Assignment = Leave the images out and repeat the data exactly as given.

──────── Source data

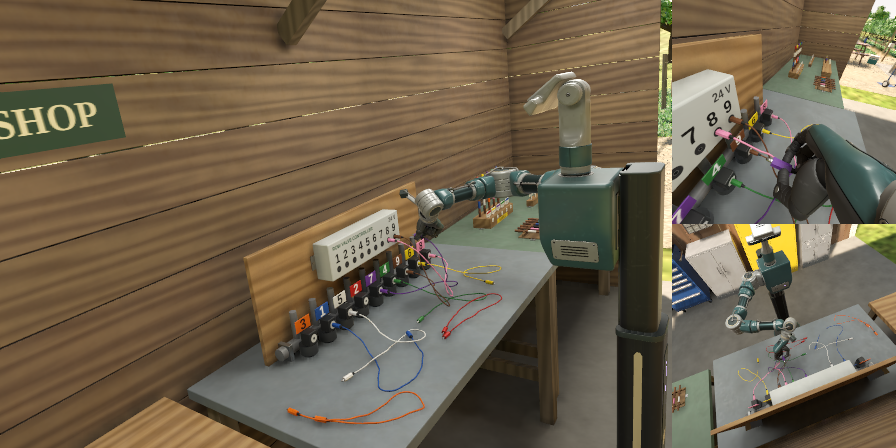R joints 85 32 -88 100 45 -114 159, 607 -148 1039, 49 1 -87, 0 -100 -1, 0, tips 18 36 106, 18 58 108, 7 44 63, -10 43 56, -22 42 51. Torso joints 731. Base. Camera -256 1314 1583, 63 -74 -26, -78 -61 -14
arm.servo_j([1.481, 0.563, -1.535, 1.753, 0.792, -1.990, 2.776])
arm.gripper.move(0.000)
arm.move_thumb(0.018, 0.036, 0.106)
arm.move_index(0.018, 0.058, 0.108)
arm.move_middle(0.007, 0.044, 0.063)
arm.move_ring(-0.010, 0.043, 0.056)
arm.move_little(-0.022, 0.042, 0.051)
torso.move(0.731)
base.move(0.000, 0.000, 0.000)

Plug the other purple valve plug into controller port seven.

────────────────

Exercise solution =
R joints 85 32 -88 100 45 -114 159, 607 -148 1039, 49 1 -87, 0 -100 -1, 0, tips 18 36 106, 18 58 108, 7 44 63, -10 43 56, -22 42 51. Torso joints 731. Base. Camera -256 1314 1583, 63 -74 -26, -78 -61 -14
arm.servo_j([1.481, 0.563, -1.535, 1.753, 0.792, -1.990, 2.776])
arm.gripper.move(0.000)
arm.move_thumb(0.018, 0.036, 0.106)
arm.move_index(0.018, 0.058, 0.108)
arm.move_middle(0.007, 0.044, 0.063)
arm.move_ring(-0.010, 0.043, 0.056)
arm.move_little(-0.022, 0.042, 0.051)
torso.move(0.731)
base.move(0.000, 0.000, 0.000)

Plug the other purple valve plug into controller port seven.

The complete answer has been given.